ITEM 4. CONTROLS AND PROCEDURES
As of the end of the period covered by this report, we carried out an evaluation, under the supervision and with the participation of the Company’s management, including our Chief Executive Officer and Principal Financial Officer, of the effectiveness of the design and operation of our “disclosure controls and procedures” (as defined in Rule 13a-15(e) of the Securities Exchange Act of 1934). Based upon that evaluation, the Chief Executive Officer and Principal Financial Officer concluded that our disclosure controls and procedures were effective to ensure information required to be disclosed by us in reports we file or submit under the Exchange Act is (1) recorded, processed, summarized and reported within the time periods specified in SEC rules and forms and (2) accumulated and communicated to our management, including our Chief Executive Officer and Principal Financial Officer, to allow timely decisions regarding required disclosure.
There were no changes in our internal control over financial reporting during our most recent fiscal quarter that have materially affected, or are reasonably likely to materially affect, our internal control over financial reporting.

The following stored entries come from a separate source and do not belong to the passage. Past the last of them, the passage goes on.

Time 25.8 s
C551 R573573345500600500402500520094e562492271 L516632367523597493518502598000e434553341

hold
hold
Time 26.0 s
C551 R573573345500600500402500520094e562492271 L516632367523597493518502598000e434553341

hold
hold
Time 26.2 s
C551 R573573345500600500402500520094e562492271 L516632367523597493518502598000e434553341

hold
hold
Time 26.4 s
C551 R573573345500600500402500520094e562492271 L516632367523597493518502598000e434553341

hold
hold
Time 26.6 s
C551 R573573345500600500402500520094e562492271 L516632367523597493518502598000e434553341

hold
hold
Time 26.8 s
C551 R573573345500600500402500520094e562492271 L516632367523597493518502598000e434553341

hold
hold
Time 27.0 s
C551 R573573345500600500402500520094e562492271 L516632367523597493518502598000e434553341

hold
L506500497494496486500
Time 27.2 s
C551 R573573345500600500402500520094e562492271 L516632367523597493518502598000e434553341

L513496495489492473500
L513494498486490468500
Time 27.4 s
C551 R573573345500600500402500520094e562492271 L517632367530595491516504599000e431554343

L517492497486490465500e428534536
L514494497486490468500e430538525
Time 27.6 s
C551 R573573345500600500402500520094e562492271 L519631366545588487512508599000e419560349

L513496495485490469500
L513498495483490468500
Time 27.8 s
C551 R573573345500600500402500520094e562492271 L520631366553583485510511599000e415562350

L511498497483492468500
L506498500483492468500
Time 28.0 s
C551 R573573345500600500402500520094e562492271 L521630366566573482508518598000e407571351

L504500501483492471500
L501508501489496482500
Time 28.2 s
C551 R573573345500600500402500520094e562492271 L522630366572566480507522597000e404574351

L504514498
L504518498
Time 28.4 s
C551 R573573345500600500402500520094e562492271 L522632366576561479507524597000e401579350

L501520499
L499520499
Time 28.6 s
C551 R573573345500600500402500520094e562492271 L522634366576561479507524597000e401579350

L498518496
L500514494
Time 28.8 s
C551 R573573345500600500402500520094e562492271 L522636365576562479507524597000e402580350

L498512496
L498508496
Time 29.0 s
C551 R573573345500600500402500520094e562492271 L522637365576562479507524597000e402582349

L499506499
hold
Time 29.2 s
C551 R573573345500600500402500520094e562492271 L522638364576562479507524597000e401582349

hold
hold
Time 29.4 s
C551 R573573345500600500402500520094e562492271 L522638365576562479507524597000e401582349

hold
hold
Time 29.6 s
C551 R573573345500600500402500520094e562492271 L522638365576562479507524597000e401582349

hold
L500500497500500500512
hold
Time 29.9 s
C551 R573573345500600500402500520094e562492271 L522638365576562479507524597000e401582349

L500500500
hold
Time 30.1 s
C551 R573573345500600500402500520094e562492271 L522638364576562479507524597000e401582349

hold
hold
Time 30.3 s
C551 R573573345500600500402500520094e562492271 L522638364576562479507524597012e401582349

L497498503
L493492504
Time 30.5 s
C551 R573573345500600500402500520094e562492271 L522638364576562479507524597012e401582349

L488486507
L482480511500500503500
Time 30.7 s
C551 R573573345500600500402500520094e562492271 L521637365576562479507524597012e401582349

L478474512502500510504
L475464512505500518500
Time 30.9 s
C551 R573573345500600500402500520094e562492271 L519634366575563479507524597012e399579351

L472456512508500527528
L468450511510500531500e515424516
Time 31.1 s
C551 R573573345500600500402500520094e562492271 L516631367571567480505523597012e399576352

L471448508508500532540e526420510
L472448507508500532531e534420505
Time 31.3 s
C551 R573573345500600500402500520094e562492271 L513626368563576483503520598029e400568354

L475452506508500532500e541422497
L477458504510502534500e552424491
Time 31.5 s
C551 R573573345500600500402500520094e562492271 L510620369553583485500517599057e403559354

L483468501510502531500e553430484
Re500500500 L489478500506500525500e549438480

FORWARD-LOOKING STATEMENTS
Certain statements in this Quarterly Report on Form 10-Q (the “Form 10-Q”) constitute “forward-looking statements” within the meaning of the Private Securities Litigation Reform Act of 1995. Such forward-looking statements involve known and unknown risk, uncertainties and other factors that may cause the actual results, performance or achievements of our Company to be materially different from any future results, performance or achievements expressed or implied by such forward-looking statements. Such factors include, but are not limited to, the following: general economic and business conditions, pricing of competitive products, success of new product and flavor introductions, fluctuations in the costs of raw materials and packaging supplies, ability to pass along cost increases to our customers, labor strikes or work stoppages or other interruptions in the employment of labor, continued retailer support for our products, changes in brand image, consumer preferences and our success in creating products geared toward consumers’ tastes, success in implementing business strategies, changes in business strategy or development plans, government regulations, taxes or fees imposed on the sale of our products, unfavorable weather conditions and other factors referenced in this Form 10-Q. For a further list and description of various risks, relevant factors and uncertainties that could cause future results or events to differ materially from those expressed or implied in our forward-looking statements, see the “Risk Factors” and “Management’s Discussion and Analysis of Financial Condition and Results of Operations” sections contained in our Annual Report on Form 10-K for the fiscal year ended April 28, 2018 and other filings with the Securities and Exchange Commission. We disclaim an obligation to update any such factors or to publicly announce the results of any revisions to any forward-looking statements contained herein to reflect future events or developments.